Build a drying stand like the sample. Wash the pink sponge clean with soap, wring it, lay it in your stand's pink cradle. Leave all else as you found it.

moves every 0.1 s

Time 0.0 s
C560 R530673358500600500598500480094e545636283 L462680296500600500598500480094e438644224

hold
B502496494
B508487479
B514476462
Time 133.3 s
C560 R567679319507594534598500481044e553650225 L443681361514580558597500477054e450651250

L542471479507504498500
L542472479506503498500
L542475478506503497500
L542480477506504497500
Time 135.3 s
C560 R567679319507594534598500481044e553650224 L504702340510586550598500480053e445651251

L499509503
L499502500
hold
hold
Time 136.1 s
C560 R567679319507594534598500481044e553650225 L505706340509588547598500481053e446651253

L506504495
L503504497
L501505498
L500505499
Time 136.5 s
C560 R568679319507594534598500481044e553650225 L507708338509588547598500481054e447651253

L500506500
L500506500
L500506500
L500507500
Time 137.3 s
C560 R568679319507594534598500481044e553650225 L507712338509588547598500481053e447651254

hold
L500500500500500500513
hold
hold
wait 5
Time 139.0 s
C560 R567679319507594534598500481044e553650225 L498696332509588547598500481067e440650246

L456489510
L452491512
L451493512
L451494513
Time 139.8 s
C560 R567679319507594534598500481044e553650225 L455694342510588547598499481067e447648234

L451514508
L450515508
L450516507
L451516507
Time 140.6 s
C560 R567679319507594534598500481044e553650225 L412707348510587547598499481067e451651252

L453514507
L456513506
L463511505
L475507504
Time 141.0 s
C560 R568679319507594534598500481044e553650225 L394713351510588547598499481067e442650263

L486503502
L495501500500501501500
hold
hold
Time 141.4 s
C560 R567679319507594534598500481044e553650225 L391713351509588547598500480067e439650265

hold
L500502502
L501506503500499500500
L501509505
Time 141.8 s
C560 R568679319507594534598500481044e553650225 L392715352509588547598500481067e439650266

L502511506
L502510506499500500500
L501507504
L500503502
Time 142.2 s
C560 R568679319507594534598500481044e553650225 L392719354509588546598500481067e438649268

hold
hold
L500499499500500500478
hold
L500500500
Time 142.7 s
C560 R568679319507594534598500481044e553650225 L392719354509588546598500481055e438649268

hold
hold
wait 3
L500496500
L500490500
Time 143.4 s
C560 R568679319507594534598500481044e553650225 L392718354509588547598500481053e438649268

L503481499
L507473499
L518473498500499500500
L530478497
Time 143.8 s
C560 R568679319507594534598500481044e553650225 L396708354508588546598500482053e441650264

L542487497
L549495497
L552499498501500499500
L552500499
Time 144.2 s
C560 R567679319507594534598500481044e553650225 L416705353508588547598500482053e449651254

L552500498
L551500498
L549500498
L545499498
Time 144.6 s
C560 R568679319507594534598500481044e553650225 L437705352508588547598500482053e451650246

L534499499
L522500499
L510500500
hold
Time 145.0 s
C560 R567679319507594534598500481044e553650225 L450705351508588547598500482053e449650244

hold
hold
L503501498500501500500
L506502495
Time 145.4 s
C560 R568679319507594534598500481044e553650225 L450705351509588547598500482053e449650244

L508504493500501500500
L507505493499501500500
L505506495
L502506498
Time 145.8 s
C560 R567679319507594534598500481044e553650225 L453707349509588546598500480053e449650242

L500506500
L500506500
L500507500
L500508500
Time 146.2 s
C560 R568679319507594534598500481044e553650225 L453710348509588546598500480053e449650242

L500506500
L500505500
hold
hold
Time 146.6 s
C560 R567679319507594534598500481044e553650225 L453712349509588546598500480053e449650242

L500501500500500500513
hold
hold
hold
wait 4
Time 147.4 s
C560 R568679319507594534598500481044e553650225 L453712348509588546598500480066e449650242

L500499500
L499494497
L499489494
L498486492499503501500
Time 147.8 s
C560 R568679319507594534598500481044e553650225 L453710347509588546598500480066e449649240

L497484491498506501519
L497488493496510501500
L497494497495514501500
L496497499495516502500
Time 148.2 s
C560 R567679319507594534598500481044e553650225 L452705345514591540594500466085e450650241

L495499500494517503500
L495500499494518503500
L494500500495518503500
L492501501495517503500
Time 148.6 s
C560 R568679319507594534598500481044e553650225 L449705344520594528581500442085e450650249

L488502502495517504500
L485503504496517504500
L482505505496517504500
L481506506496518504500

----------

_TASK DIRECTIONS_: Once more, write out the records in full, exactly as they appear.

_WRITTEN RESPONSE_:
Build a drying stand like the sample. Wash the pink sponge clean with soap, wring it, lay it in your stand's pink cradle. Leave all else as you found it.

moves every 0.1 s

Time 0.0 s
C560 R530673358500600500598500480094e545636283 L462680296500600500598500480094e438644224

hold
B502496494
B508487479
B514476462
Time 133.3 s
C560 R567679319507594534598500481044e553650225 L443681361514580558597500477054e450651250

L542471479507504498500
L542472479506503498500
L542475478506503497500
L542480477506504497500
Time 135.3 s
C560 R567679319507594534598500481044e553650224 L504702340510586550598500480053e445651251

L499509503
L499502500
hold
hold
Time 136.1 s
C560 R567679319507594534598500481044e553650225 L505706340509588547598500481053e446651253

L506504495
L503504497
L501505498
L500505499
Time 136.5 s
C560 R568679319507594534598500481044e553650225 L507708338509588547598500481054e447651253

L500506500
L500506500
L500506500
L500507500
Time 137.3 s
C560 R568679319507594534598500481044e553650225 L507712338509588547598500481053e447651254

hold
L500500500500500500513
hold
hold
wait 5
Time 139.0 s
C560 R567679319507594534598500481044e553650225 L498696332509588547598500481067e440650246

L456489510
L452491512
L451493512
L451494513
Time 139.8 s
C560 R567679319507594534598500481044e553650225 L455694342510588547598499481067e447648234

L451514508
L450515508
L450516507
L451516507
Time 140.6 s
C560 R567679319507594534598500481044e553650225 L412707348510587547598499481067e451651252

L453514507
L456513506
L463511505
L475507504
Time 141.0 s
C560 R568679319507594534598500481044e553650225 L394713351510588547598499481067e442650263

L486503502
L495501500500501501500
hold
hold
Time 141.4 s
C560 R567679319507594534598500481044e553650225 L391713351509588547598500480067e439650265

hold
L500502502
L501506503500499500500
L501509505
Time 141.8 s
C560 R568679319507594534598500481044e553650225 L392715352509588547598500481067e439650266

L502511506
L502510506499500500500
L501507504
L500503502
Time 142.2 s
C560 R568679319507594534598500481044e553650225 L392719354509588546598500481067e438649268

hold
hold
L500499499500500500478
hold
L500500500
Time 142.7 s
C560 R568679319507594534598500481044e553650225 L392719354509588546598500481055e438649268

hold
hold
wait 3
L500496500
L500490500
Time 143.4 s
C560 R568679319507594534598500481044e553650225 L392718354509588547598500481053e438649268

L503481499
L507473499
L518473498500499500500
L530478497
Time 143.8 s
C560 R568679319507594534598500481044e553650225 L396708354508588546598500482053e441650264

L542487497
L549495497
L552499498501500499500
L552500499
Time 144.2 s
C560 R567679319507594534598500481044e553650225 L416705353508588547598500482053e449651254

L552500498
L551500498
L549500498
L545499498
Time 144.6 s
C560 R568679319507594534598500481044e553650225 L437705352508588547598500482053e451650246

L534499499
L522500499
L510500500
hold
Time 145.0 s
C560 R567679319507594534598500481044e553650225 L450705351508588547598500482053e449650244

hold
hold
L503501498500501500500
L506502495
Time 145.4 s
C560 R568679319507594534598500481044e553650225 L450705351509588547598500482053e449650244

L508504493500501500500
L507505493499501500500
L505506495
L502506498
Time 145.8 s
C560 R567679319507594534598500481044e553650225 L453707349509588546598500480053e449650242

L500506500
L500506500
L500507500
L500508500
Time 146.2 s
C560 R568679319507594534598500481044e553650225 L453710348509588546598500480053e449650242

L500506500
L500505500
hold
hold
Time 146.6 s
C560 R567679319507594534598500481044e553650225 L453712349509588546598500480053e449650242

L500501500500500500513
hold
hold
hold
wait 4
Time 147.4 s
C560 R568679319507594534598500481044e553650225 L453712348509588546598500480066e449650242

L500499500
L499494497
L499489494
L498486492499503501500
Time 147.8 s
C560 R568679319507594534598500481044e553650225 L453710347509588546598500480066e449649240

L497484491498506501519
L497488493496510501500
L497494497495514501500
L496497499495516502500
Time 148.2 s
C560 R567679319507594534598500481044e553650225 L452705345514591540594500466085e450650241

L495499500494517503500
L495500499494518503500
L494500500495518503500
L492501501495517503500
Time 148.6 s
C560 R568679319507594534598500481044e553650225 L449705344520594528581500442085e450650249

L488502502495517504500
L485503504496517504500
L482505505496517504500
L481506506496518504500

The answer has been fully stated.